Finalmente encontrei.

Magnífico post do Lino Marques no MotorClassico:

Citar
Eu conduzi o Opel do avô

Nos anos 30 já havia muitos carros a circular pelas estradas. Mas simplesmente entrar e rodar a chave de ignição – não, não era assim tão simples como hoje. Veja como era realmente andar de Opel.

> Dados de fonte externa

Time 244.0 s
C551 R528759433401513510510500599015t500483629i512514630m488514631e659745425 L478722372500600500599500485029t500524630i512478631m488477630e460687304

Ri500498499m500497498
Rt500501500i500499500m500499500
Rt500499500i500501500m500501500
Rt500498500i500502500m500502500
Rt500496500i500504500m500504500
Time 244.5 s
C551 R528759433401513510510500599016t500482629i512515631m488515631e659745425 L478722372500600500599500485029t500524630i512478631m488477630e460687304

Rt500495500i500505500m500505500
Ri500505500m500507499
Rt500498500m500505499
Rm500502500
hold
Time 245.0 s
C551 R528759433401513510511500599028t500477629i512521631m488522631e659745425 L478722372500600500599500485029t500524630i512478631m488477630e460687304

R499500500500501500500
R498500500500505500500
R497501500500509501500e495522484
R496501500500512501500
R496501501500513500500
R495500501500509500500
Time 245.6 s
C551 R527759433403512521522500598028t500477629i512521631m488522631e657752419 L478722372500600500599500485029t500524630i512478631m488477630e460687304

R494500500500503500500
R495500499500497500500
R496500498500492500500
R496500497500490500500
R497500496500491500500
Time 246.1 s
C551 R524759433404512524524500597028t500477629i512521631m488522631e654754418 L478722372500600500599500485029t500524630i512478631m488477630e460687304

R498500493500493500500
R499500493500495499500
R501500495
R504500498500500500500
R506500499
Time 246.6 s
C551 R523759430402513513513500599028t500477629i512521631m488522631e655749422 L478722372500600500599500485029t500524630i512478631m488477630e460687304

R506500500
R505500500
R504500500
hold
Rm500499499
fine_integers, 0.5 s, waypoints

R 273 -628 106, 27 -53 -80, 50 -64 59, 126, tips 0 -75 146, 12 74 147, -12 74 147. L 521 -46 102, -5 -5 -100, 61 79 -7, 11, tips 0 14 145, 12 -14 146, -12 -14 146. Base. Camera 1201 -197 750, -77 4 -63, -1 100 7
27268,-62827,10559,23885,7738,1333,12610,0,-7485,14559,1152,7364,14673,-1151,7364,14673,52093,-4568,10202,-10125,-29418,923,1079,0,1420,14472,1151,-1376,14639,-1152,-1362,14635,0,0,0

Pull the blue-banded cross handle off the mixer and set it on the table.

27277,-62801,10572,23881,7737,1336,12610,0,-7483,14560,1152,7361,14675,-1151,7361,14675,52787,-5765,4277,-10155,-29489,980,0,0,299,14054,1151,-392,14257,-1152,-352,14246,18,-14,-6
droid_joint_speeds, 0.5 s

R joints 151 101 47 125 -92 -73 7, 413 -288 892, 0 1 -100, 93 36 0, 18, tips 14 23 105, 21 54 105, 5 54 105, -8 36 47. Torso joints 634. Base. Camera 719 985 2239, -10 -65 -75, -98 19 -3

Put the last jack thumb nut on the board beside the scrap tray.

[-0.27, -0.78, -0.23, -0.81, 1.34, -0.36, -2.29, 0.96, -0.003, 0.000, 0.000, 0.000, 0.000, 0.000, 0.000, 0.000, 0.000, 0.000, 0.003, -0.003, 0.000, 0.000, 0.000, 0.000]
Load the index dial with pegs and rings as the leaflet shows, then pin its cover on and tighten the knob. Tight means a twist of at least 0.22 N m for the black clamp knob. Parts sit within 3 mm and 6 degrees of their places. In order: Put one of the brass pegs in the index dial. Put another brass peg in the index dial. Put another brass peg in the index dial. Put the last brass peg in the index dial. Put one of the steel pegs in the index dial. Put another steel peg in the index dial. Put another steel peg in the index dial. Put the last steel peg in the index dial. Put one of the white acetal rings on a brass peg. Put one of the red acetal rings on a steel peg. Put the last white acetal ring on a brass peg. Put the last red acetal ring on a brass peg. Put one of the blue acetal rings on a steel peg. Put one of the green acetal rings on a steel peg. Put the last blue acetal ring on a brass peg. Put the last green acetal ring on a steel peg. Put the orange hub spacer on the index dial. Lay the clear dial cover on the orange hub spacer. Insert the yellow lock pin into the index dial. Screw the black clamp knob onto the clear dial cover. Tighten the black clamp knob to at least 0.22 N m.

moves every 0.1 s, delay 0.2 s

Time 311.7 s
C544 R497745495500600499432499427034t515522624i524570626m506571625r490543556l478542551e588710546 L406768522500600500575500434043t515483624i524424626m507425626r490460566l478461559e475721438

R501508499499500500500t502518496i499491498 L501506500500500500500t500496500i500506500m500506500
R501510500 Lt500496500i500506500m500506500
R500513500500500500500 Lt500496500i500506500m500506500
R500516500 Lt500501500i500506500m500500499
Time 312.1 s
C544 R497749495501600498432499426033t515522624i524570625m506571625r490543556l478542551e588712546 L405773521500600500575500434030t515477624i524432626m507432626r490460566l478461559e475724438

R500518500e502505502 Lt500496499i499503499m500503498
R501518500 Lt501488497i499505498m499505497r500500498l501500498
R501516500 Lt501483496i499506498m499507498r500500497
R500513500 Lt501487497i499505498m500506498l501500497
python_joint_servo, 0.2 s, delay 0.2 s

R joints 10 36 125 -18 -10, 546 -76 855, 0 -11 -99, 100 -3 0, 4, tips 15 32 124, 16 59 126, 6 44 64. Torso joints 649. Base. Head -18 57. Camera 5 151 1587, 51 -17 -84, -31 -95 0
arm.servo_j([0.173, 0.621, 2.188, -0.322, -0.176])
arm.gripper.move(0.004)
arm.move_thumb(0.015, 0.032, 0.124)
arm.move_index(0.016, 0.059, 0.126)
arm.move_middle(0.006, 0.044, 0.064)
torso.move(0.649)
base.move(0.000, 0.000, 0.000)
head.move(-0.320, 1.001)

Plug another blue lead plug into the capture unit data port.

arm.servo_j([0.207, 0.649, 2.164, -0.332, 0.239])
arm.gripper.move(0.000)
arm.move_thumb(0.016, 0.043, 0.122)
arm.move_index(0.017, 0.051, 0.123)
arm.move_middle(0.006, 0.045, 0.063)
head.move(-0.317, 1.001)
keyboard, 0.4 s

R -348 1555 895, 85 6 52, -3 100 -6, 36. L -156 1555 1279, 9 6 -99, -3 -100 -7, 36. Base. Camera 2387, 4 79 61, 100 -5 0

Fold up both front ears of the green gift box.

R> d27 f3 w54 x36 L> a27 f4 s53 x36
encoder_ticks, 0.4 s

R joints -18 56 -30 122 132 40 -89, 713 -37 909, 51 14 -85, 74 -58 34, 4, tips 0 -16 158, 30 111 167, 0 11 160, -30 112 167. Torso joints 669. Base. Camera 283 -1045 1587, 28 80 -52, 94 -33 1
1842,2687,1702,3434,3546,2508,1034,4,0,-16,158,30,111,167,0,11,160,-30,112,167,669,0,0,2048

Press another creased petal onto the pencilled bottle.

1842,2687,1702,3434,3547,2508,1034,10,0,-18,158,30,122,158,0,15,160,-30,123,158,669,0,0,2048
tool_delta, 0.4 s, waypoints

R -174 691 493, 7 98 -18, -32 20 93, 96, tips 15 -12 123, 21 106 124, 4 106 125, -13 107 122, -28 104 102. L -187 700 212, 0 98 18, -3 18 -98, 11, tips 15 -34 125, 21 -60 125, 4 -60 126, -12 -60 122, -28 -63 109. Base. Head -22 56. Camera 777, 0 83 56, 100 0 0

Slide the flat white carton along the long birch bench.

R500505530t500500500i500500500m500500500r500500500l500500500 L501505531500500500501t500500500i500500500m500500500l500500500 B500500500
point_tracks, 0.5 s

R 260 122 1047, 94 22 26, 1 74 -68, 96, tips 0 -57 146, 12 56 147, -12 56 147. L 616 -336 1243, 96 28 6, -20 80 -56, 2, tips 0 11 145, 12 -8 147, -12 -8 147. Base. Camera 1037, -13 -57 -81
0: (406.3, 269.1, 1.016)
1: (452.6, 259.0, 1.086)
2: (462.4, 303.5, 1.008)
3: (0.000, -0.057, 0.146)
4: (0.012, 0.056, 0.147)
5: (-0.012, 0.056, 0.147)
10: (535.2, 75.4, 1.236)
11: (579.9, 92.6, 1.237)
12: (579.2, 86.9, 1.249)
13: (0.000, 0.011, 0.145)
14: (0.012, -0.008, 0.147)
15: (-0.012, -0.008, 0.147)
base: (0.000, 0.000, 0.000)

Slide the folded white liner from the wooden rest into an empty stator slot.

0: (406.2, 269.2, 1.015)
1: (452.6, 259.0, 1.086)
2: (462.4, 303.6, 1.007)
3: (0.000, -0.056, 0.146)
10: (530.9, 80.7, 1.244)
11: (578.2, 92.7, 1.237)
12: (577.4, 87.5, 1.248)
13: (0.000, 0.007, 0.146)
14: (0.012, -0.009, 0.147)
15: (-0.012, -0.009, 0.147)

Já nos anos 30 a Opel pertencia às marcas que qualquer criança conhece. Desde 1899 que os irmãos Opel já produziam carros e desde 1924 que até já havia uma espécie de produção em série numa linha de montagem e, assim, uma produtividade assinalável. O Opel mais conhecido nos anos 30 é o 4-PS-Wagen, também conhecido por Opel Laubfrosch (rã) devido à sua característica cor verde escura. É um carro barato para a época, de utilização simples, e foi produzido por 119484 vezes entre 1924 e 1931. Por comparação: 40 anos mais tarde, a Opel viria a construir 2,6 milhões de exemplares do seu Kadett B.
Em 1930, muitos alemães interessados num carro “a sério” estão de olho no Laubfrosch. O pequeno Opel é conhecido pela sua fiabilidade e, acima de tudo, pela sua facilidade de utilização. Nesta época, este era um aspecto muito importante, já que 10 anos antes a utilização de um automóvel era algo de muito complicado. Tinha que se ajustar constantemente a ignição e o carburador durante a viagem, nenhuma das relações de caixa era sincronizada e estas tinham de ser engrenadas com um toque de acelerador e através do pisar duplo da embraiagem.
Para além disso, a maioria dos carros não tinha motor de arranque eléctrico, tendo de ser colocados a funcionar com a ajuda de uma manivela. Isso custava não só força, mas muitas vezes também a própria saúde, já que se a ignição não estivesse correctamente afinada, a manivela girava de repente em sentido contrário, podendo partir um dedo ou mesmo o braço inteiro.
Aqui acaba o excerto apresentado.